Immigration prevented a recession last year, but looming changes could stall growth: economists
Business group says federal move to roll back numbers is 'going to hurt' economy
Reducing the number of new immigrants could negatively impact the economy and create challenges for businesses, according to economists and business leaders.
Canada’s economy, measured through indicators like GDP, has shown positive trends partly due to rising immigration, economists say. Statistics Canada reported in March that the country’s population grew by 1.3 million in 2023, with 97.6% of the increase driven by immigration.
Under the government’s original plan, Canada was set to welcome approximately 500,000 new immigrants in both 2025 and 2026. However, on Thursday, the federal Liberals announced a reduction in those numbers, lowering the target for new permanent residents from 485,000 this year to 395,000 in 2025, 380,000 in 2026, and 365,000 in 2027.
Immigration Minister Marc Miller said the new limits are intended to ease pressure on the housing market and stabilize population growth.
Population Growth Helped Sustain the Economy
Some economists caution that cutting immigration could have economic drawbacks.
"If it was not for the population growth we had last year, the Canadian economy would have been in a recession by the end of 2023," said Charles St-Arnaud, chief economist at Alberta Central. He explained that while individuals may be spending less due to economic uncertainty, increased immigration still drives overall spending.
"That kept the economy afloat," St-Arnaud said, though he acknowledged that immigration levels need to be balanced with pressures on the housing market and public services.

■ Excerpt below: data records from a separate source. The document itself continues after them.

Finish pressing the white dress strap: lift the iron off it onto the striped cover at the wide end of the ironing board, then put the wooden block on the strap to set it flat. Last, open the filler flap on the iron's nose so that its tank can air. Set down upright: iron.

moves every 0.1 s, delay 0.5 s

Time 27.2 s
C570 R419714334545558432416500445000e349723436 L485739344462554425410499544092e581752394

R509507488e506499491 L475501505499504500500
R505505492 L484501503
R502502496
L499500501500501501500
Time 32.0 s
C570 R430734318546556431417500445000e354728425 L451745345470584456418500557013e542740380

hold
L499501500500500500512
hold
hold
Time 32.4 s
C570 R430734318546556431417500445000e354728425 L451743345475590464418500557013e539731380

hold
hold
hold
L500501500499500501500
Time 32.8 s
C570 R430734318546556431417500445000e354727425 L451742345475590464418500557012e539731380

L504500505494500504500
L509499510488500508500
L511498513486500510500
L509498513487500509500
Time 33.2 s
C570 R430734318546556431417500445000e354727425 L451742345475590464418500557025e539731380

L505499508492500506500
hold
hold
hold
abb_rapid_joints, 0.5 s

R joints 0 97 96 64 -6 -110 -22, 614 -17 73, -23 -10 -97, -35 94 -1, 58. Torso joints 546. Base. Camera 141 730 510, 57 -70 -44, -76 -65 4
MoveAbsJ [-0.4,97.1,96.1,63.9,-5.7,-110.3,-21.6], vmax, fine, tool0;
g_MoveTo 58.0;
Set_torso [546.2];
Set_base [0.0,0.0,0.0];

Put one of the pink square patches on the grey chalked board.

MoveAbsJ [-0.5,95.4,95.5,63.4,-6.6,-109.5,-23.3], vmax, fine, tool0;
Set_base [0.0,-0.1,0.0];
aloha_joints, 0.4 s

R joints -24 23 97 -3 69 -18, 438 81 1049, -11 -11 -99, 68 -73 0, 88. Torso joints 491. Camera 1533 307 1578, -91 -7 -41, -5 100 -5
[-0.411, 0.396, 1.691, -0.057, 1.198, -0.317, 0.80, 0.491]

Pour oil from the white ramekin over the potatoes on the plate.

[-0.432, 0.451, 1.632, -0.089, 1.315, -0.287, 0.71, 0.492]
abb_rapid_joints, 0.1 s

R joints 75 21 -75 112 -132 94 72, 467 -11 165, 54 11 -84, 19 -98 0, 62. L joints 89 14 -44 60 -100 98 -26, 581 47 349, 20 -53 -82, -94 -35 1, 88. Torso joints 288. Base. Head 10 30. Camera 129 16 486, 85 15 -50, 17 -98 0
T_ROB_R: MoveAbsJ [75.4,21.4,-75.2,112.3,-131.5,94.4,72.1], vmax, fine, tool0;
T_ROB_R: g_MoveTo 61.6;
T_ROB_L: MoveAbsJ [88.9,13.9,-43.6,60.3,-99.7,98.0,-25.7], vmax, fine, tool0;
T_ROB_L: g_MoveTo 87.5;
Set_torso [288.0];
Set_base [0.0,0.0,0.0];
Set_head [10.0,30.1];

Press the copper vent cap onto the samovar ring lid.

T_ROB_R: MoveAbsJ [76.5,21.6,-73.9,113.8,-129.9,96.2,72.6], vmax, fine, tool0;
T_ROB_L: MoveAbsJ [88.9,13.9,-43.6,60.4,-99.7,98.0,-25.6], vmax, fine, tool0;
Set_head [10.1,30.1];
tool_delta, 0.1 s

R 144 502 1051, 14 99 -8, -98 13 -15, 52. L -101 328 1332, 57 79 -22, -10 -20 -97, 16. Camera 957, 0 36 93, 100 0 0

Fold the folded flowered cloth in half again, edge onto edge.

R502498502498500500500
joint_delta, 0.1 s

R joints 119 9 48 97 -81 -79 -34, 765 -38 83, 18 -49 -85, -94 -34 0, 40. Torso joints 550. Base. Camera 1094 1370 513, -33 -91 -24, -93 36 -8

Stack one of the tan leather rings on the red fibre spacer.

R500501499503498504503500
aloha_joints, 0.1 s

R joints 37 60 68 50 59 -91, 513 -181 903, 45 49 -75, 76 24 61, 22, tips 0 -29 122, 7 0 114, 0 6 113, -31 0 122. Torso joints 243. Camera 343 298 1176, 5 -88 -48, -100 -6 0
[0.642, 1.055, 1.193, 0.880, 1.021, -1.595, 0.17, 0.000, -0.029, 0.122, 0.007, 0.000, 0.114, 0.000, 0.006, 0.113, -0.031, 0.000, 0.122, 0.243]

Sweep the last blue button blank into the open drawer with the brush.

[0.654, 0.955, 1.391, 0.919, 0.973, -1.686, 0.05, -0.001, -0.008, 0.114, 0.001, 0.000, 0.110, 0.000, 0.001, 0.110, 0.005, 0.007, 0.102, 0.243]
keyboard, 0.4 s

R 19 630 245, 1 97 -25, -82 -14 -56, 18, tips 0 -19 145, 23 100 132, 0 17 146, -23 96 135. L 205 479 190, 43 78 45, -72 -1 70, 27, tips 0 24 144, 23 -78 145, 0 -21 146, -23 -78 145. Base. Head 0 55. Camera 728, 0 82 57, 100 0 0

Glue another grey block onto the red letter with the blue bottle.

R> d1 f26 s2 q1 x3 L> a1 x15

Rebekah Young, an economist at Scotiabank, warned that even a slight decrease in GDP from slower population growth or population decline could have significant economic consequences.
"Maybe we're talking about shrinking GDP by half a percent or three-quarters of a percent, but you're still talking about shrinkage instead of growth," she said.
Young compared the government’s new immigration policy to the fairy tale Goldilocks and the Three Bears.
"It was too hot last year... but what they announced today, if they follow through, is going into 'too cold,' essentially flat-lining growth," she said.
Business Groups Sound the Alarm
Business leaders are concerned about the economic fallout from the immigration cuts. The Canadian Federation of Independent Business (CFIB) says many of its members are struggling to fill vacancies.
"You know, people aren’t lining up for night shifts at quick-service restaurants," said CFIB president Dan Kelly, calling both temporary and permanent immigrants "a godsend to the Canadian economy" and essential to businesses nationwide.
"It’s going to hurt," Kelly added, noting that the new immigration targets and recent changes to the temporary foreign worker program mark a "dramatic ramping down" of workforce support.
Kelly explained that many businesses have difficulty hiring from the existing Canadian labor pool and are forced to look abroad for workers. However, increasing wages isn’t always feasible, especially in industries like food service and retail.
"At a certain point, Canadians aren’t willing to pay the prices necessary to justify those wage increases," he said.
In a statement, the Canadian Chamber of Commerce echoed these concerns.
"Immigration is a key driver of economic growth and our only source of workforce growth in the near future," wrote Diana Palmerin-Velasco, senior director of Future of Work at the chamber. "This is especially critical given our aging population, low fertility rates, and ongoing retirements."
A Shift in Public Attitudes Toward Immigration
Some researchers suggest the immigration cut could reduce negative public sentiment toward immigration.
"A weakened economy makes Canadians more nervous about competing for jobs and resources," said Victoria Esses, director of the Network for Economic and Social Trends at Western University.
"Immigration levels and people’s perceptions of those levels are influencing their attitudes," she explained.
Esses argued it is a "myth" that immigration is directly driving unaffordability in Canada.
"Many new permanent residents are already living in the country as temporary residents. They’re already housed somewhere," she said.
However, BMO senior economist Robert Kavcic told CBC News that reducing immigration could bring changes to the housing market.
"The first thing you’ll notice is some relief in the Canadian economy, especially in rental markets, where many non-permanent residents tend to settle," he said.
Potential Impact on Interest Rates
The immigration changes could influence future decisions by the Bank of Canada, said St-Arnaud. He noted that the central bank likely didn’t anticipate such a sharp slowdown in population growth in its recent forecasts.
According to a government press release, the new immigration plan will result in a 0.2% decline in population over the next two years.